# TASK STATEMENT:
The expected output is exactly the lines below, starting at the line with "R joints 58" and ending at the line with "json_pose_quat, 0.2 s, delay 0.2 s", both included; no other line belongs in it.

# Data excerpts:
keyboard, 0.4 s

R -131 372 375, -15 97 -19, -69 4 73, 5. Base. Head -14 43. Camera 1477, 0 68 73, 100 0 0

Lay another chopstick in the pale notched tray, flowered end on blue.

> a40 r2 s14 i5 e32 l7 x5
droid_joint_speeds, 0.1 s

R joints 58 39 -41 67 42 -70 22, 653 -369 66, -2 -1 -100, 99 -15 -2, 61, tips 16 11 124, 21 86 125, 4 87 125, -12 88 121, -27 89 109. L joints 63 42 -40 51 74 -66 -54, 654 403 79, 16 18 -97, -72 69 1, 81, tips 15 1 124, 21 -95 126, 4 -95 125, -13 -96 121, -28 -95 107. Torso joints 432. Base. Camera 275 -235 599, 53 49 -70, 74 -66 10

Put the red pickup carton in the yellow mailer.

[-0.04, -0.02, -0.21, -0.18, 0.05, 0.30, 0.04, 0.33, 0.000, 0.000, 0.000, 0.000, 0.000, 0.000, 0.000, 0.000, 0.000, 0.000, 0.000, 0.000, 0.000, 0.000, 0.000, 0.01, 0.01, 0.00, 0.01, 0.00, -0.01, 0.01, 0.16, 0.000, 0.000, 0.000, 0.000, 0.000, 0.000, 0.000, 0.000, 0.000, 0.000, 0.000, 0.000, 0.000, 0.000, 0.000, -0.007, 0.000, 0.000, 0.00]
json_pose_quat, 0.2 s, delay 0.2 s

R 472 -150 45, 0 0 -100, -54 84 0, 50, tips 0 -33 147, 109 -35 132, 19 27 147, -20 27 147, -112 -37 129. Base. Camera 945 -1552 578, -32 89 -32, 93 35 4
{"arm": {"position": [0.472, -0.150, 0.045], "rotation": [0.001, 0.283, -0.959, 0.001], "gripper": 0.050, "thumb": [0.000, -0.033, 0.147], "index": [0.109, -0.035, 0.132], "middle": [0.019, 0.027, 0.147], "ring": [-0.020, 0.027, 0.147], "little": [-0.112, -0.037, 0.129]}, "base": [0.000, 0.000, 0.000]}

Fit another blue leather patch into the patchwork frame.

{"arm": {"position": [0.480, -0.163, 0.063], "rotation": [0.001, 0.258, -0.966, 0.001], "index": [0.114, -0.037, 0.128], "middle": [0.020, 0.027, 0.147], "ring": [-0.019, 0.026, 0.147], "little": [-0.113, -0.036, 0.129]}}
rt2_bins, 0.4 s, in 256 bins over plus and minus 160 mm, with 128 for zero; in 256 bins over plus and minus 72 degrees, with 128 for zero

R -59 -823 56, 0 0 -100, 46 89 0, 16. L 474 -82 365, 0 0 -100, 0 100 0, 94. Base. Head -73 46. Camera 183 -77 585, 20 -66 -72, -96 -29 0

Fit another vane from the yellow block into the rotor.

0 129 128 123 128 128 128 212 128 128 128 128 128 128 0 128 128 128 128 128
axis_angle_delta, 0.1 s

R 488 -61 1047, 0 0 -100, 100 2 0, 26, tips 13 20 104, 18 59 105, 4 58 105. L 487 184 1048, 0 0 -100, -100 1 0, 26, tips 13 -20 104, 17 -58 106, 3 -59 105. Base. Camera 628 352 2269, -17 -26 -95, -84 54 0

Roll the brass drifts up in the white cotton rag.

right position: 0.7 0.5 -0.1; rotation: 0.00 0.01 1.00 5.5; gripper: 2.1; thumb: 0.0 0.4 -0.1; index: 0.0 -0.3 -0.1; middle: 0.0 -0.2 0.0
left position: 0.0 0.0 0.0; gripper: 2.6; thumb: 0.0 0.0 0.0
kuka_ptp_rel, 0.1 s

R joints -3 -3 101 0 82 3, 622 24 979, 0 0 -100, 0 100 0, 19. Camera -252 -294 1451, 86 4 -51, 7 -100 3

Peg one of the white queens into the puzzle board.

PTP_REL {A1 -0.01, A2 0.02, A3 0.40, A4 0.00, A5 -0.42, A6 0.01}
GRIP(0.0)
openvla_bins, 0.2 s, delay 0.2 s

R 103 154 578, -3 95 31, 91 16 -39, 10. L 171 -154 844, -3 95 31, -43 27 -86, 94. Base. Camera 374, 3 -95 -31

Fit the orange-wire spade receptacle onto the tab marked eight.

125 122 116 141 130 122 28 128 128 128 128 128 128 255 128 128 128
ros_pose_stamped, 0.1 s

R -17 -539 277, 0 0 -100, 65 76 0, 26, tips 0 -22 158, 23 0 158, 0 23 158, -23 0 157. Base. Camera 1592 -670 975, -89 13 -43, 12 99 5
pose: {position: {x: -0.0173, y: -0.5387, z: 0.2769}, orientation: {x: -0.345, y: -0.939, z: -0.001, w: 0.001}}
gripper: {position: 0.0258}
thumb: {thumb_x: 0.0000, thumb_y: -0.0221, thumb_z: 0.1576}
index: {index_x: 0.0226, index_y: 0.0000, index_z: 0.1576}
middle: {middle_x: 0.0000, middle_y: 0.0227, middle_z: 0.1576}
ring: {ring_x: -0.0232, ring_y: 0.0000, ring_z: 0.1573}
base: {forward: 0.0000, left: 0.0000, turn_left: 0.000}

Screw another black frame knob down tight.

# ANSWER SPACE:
R joints 58 39 -41 67 42 -70 22, 653 -369 66, -2 -1 -100, 99 -15 -2, 61, tips 16 11 124, 21 86 125, 4 87 125, -12 88 121, -27 89 109. L joints 63 42 -40 51 74 -66 -54, 654 403 79, 16 18 -97, -72 69 1, 81, tips 15 1 124, 21 -95 126, 4 -95 125, -13 -96 121, -28 -95 107. Torso joints 432. Base. Camera 275 -235 599, 53 49 -70, 74 -66 10

Put the red pickup carton in the yellow mailer.

[-0.04, -0.02, -0.21, -0.18, 0.05, 0.30, 0.04, 0.33, 0.000, 0.000, 0.000, 0.000, 0.000, 0.000, 0.000, 0.000, 0.000, 0.000, 0.000, 0.000, 0.000, 0.000, 0.000, 0.01, 0.01, 0.00, 0.01, 0.00, -0.01, 0.01, 0.16, 0.000, 0.000, 0.000, 0.000, 0.000, 0.000, 0.000, 0.000, 0.000, 0.000, 0.000, 0.000, 0.000, 0.000, 0.000, -0.007, 0.000, 0.000, 0.00]
json_pose_quat, 0.2 s, delay 0.2 s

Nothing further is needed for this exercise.